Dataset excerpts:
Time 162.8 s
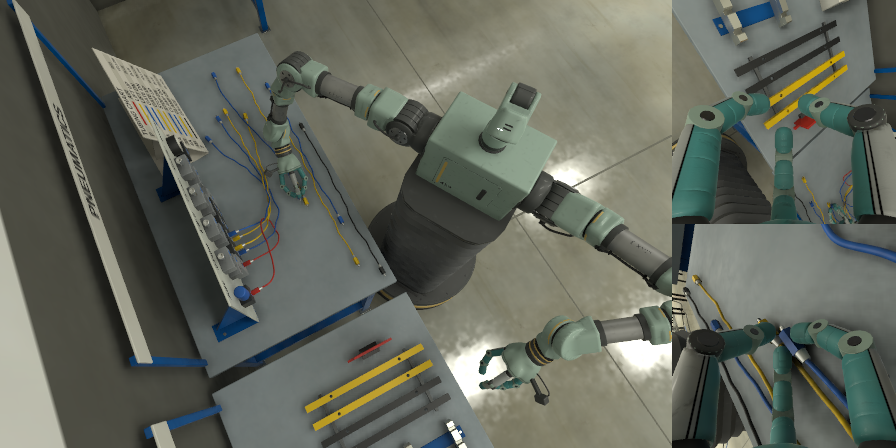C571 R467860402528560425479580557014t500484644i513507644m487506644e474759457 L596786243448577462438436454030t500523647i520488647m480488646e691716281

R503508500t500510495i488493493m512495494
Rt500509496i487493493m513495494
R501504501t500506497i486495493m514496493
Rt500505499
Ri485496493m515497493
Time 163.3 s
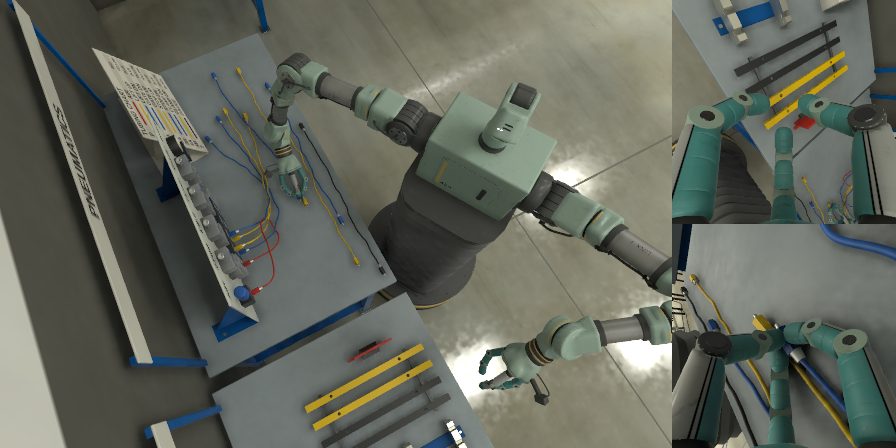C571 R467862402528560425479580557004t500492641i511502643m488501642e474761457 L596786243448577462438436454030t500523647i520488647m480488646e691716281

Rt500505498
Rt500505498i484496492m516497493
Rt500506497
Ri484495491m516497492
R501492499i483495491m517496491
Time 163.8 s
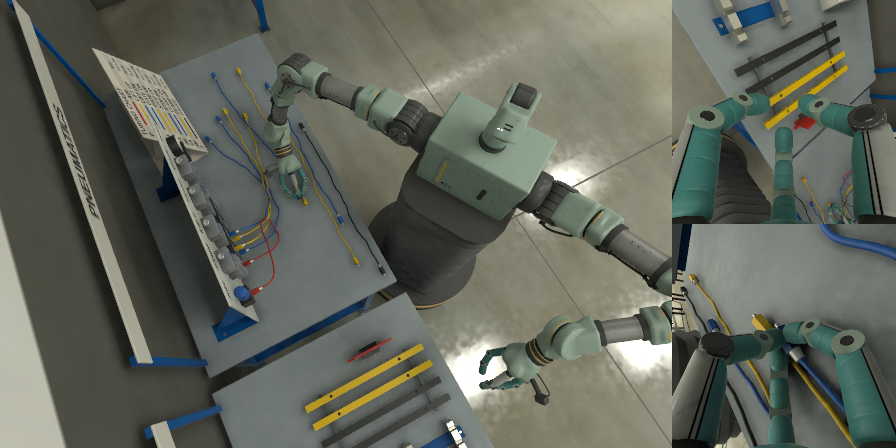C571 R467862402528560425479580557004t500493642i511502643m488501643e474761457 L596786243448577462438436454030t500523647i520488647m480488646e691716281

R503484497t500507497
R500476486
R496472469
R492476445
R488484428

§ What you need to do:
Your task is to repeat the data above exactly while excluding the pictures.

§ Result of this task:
Time 162.8 s
C571 R467860402528560425479580557014t500484644i513507644m487506644e474759457 L596786243448577462438436454030t500523647i520488647m480488646e691716281

R503508500t500510495i488493493m512495494
Rt500509496i487493493m513495494
R501504501t500506497i486495493m514496493
Rt500505499
Ri485496493m515497493
Time 163.3 s
C571 R467862402528560425479580557004t500492641i511502643m488501642e474761457 L596786243448577462438436454030t500523647i520488647m480488646e691716281

Rt500505498
Rt500505498i484496492m516497493
Rt500506497
Ri484495491m516497492
R501492499i483495491m517496491
Time 163.8 s
C571 R467862402528560425479580557004t500493642i511502643m488501643e474761457 L596786243448577462438436454030t500523647i520488647m480488646e691716281

R503484497t500507497
R500476486
R496472469
R492476445
R488484428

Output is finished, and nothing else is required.